Don't ever try opening an EPS file from Illustrator to Corel, or the other way around.
Just don't even bother with it.
RASTERIZE the artwork either in Illustrator directly, or you can attempt to copy/paste to photoshop or rasterize while opening in photoshop.
There is nothing difficult about this artwork as a raster image.
When trying to dig into the complex puzzle of a vector file supplied from a 3rd party, you're always going to spend a pointless amount of time to get through all the objects, settings, colors, etc.
Rasterize with a transparent background, and you've got everything as one image, 300 DPI at the final print dimensions so you don't lose any quality or detail that would have resolved on a stencil anyway, and you can then separate it in whatever program you want... photoshop, illustrator, corel, etc.
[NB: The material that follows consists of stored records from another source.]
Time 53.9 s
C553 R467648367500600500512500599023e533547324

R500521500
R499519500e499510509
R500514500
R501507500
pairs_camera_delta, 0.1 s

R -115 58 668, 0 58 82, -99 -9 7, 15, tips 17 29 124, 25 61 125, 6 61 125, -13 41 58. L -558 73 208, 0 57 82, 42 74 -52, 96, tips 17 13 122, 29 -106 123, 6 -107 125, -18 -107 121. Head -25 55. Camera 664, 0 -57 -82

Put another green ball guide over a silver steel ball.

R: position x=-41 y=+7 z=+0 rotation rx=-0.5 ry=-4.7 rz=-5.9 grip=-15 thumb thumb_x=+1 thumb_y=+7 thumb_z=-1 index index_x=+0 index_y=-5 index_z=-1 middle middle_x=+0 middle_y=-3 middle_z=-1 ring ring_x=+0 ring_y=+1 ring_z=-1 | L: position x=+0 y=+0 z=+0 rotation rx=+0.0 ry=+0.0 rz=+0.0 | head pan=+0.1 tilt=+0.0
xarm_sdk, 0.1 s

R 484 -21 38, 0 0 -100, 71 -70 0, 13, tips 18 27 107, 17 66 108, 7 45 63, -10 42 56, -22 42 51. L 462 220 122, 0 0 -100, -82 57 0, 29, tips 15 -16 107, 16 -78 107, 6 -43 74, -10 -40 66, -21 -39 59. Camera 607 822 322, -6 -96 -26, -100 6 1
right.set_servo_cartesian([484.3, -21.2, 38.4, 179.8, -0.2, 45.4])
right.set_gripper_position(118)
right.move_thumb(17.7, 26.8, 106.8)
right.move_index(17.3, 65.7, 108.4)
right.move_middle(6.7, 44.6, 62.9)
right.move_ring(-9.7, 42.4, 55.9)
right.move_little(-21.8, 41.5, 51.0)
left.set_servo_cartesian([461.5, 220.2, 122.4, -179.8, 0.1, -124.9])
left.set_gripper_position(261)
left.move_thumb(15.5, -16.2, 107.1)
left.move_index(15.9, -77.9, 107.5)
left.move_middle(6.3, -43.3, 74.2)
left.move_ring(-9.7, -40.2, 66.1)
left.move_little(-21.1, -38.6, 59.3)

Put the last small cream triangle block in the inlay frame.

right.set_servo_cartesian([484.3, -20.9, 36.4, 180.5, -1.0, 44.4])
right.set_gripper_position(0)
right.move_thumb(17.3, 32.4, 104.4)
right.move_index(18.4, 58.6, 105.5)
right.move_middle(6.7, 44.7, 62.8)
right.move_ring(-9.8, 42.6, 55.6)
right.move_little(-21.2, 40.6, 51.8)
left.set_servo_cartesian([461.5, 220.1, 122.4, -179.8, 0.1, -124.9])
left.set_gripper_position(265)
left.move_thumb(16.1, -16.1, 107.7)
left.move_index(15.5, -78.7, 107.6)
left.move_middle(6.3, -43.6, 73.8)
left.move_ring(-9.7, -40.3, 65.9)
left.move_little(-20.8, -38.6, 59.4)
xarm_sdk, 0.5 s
I see about 7 colors with some blending.
Yellow
Orange (or blend the red and yellow to get this)
Red (with some black mixed for shades)
Purple (with some halftone tinting)
Dark Brown-Grey (with some black mixed in darker areas)
Black
The dark brown is really going to be a difficult blend to create if trying to use the yellow/red/blacks to simulate it, but could be done with high-quality and mathematically accurate separation, film, and screenmaking/printing (this requires quality-control)...
The purple cannot be made by simulating unless using a Red/magenta and blue, which there is no other blue in the image so it's pointless to use a blue screen when you only need the purple for that blend.
The entire image could be printed as just Cyan, Magenta, Yellow - CMY process, but this is nearly impossible to truly get the blacks and shades to all behave correctly, and again you don't really need magenta or cyan... so this art is a mixture of spot-color modes and some blending / overprinting.
The dark brown is so dark that most of the black would have a tendency to overpower the lighter halftone of red/yellow that would create the brown when mixed with black, so this is why I suggest using an actual custom dark grey-brown ink and separating that piece on it's own.
You'll spend more time trying to do all this with vector, than with raster, and even more so when trying to translate it from Illustrator to Corel, as you've seen.
Vector is great if you're the one building your own artwork and you know how to use the color swatches and effects to create pre-separated files.... but it's a nightmare when dealing with supplied artwork, and I always rasterize and separate in a few minutes instead of waste time even looking at the vector objects.
Too many issues can arise especially ones you don't notice until the screens are made or it is up on the press, but all this is non-existent with rasterizing the original artwork.